I didn't see all of the early discussion.  Once timeouts become negative
(but changed to 1 by callout_reset_on), they might remain that way for
a long time until LBOLT and/or `next' overflow again, and this would
waste time at best.  If their types are significantly different (say
long for next and int for LBOLT, where long happens to be 64 bits and
int happens to be 32 bits), then only 1 of them will overflow and it
will never catch up with the other.  Similar problems with network
sequence numbers are rendered mostly harmless by making all values
wrap at the same point, but similar bugs result if the "next" number
is actually before the "current" number or only 1 of the types is
bogusly casted or if a difference is assigned to a mismatched type...
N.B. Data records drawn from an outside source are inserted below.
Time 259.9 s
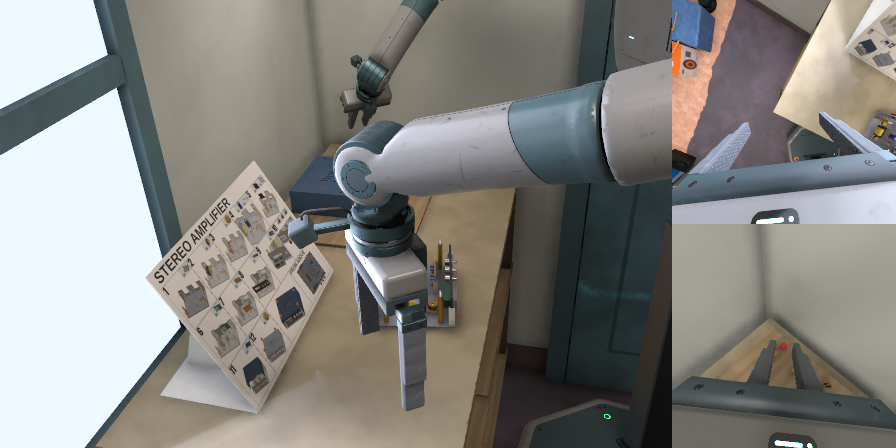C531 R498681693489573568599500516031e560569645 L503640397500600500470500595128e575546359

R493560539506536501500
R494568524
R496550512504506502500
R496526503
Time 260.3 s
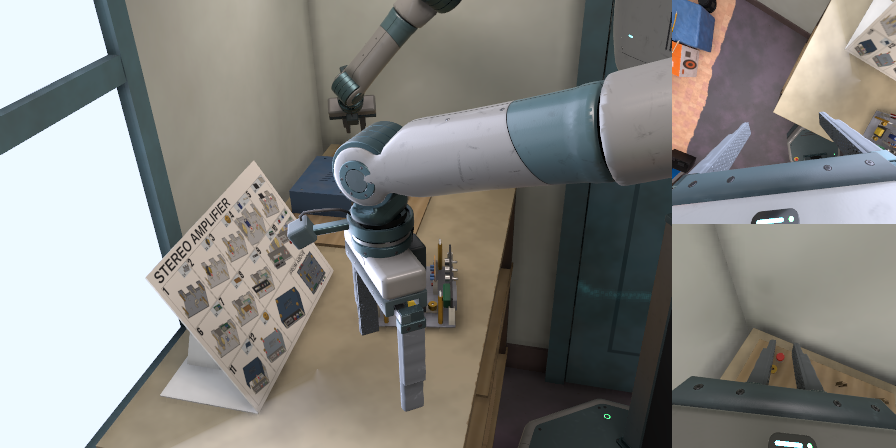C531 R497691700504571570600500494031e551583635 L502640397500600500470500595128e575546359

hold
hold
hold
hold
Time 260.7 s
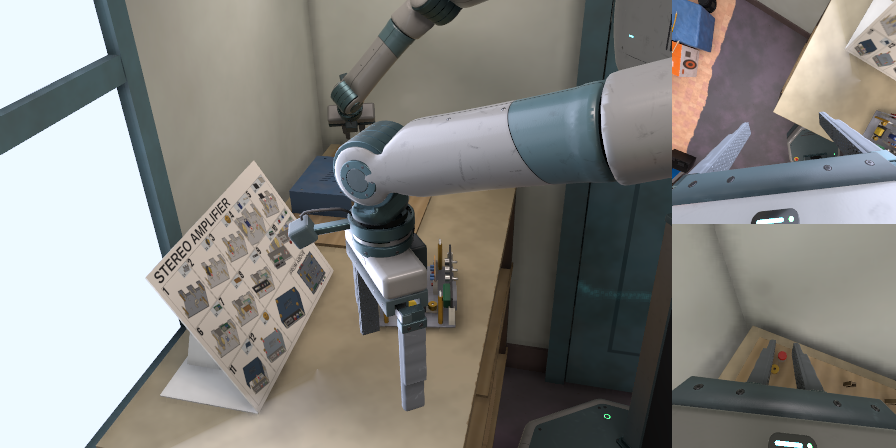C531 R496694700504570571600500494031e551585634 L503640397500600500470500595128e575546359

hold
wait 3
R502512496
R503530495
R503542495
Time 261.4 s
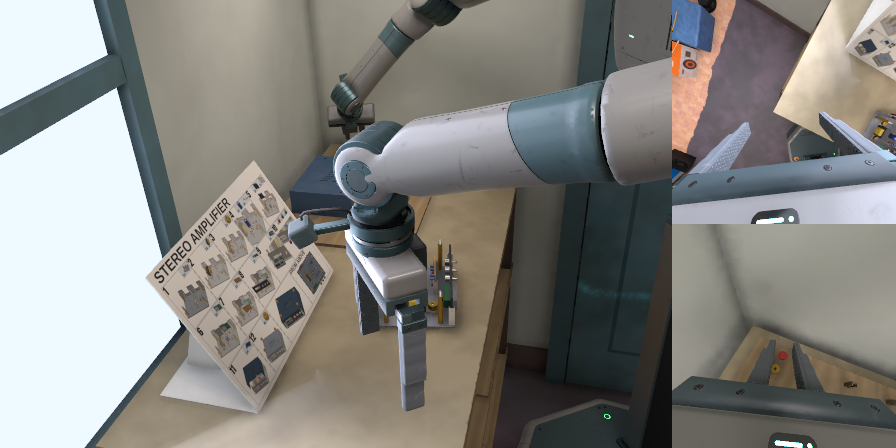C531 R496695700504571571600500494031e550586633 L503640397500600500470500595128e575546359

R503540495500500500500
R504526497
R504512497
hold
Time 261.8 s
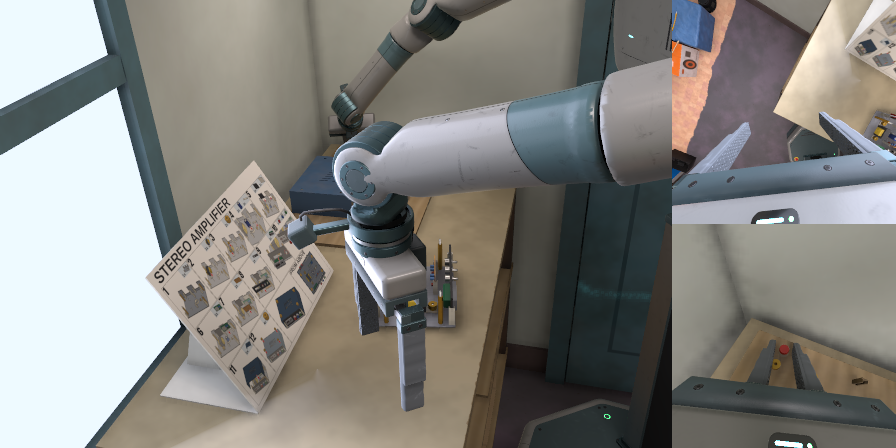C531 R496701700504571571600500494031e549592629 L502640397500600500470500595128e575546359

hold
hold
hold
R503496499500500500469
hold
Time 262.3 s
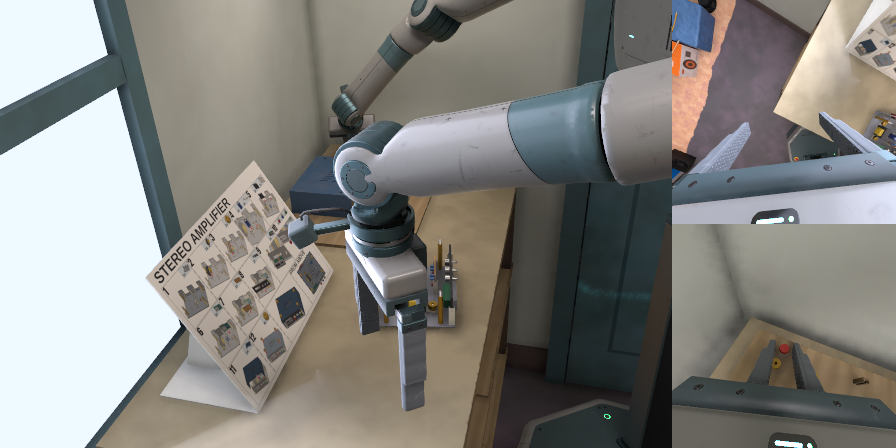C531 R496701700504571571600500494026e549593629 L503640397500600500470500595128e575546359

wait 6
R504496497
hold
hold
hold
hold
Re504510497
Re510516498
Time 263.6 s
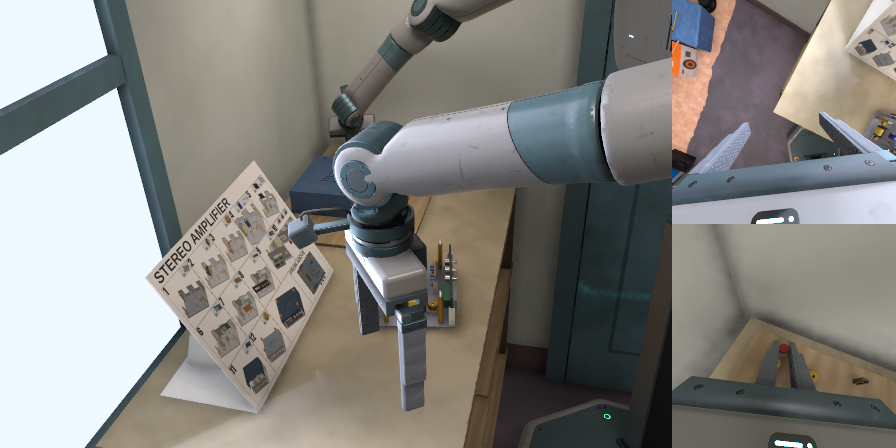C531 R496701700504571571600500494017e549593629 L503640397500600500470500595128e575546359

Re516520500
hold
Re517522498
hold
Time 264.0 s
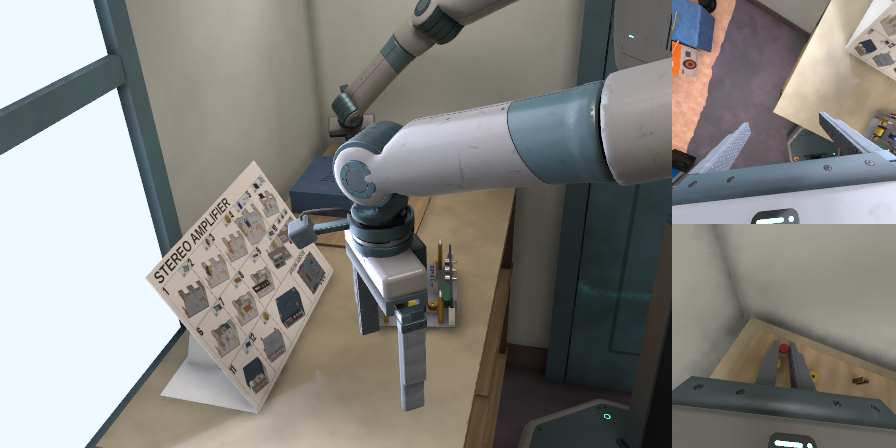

> Affected are (what I have seen so far, in
> sys/cddl/contrib/opensolaris/uts/common/fs/zfs/):
> arc.c: arc_access(), arc_reclaim_thread(), l2arc_write_interval(),
> l2arc_feed_thread()
> dmu_zfetch.c: dmu_zfetch_dofetch(), dmu_zfetch_stream_reclaim()
> zil.c: zil_replay()
>
> In userland we have some clock_t in:
> lib/libzpool/common/kernel.c
>
> DÅˆa 31.01.2011 06:25, Bruce Evans wrote / napÃsal(a):
>> On Mon, 31 Jan 2011, Martin Matuska wrote:
>>
>>> I have re-checked OpenSolaris, and discovered that long is a int32_t.
>>>
>>> I agree, we should go for int64_t in our case.

If there are no pointers in sight, then you can probably just use
int64_t for LBOLT.  The type of `next', and overflows on implicit
conversion of `next - LBOLT' to int by the prototype should still be
checked.  I think bugs in these are relatively harmless -- provided
neither `next' or LBOLT overflows, their difference will usually be
relatively small and positive, and glitches when it is negative will
be handled by callout_reset_on() changing it to 1.  Only cases where
the overflow gives a large positive value (24 days is possible) wouldn't
be harmless.  Another harmless case would be if sign extension bugs
and/or type bugs give a value near -1U, as happens in many overflow
cases.  -1U overflows again in the conversion in the prototype and
becomes -1 on 2's complement machines, and then 1 in callout_reset_on().

Bruce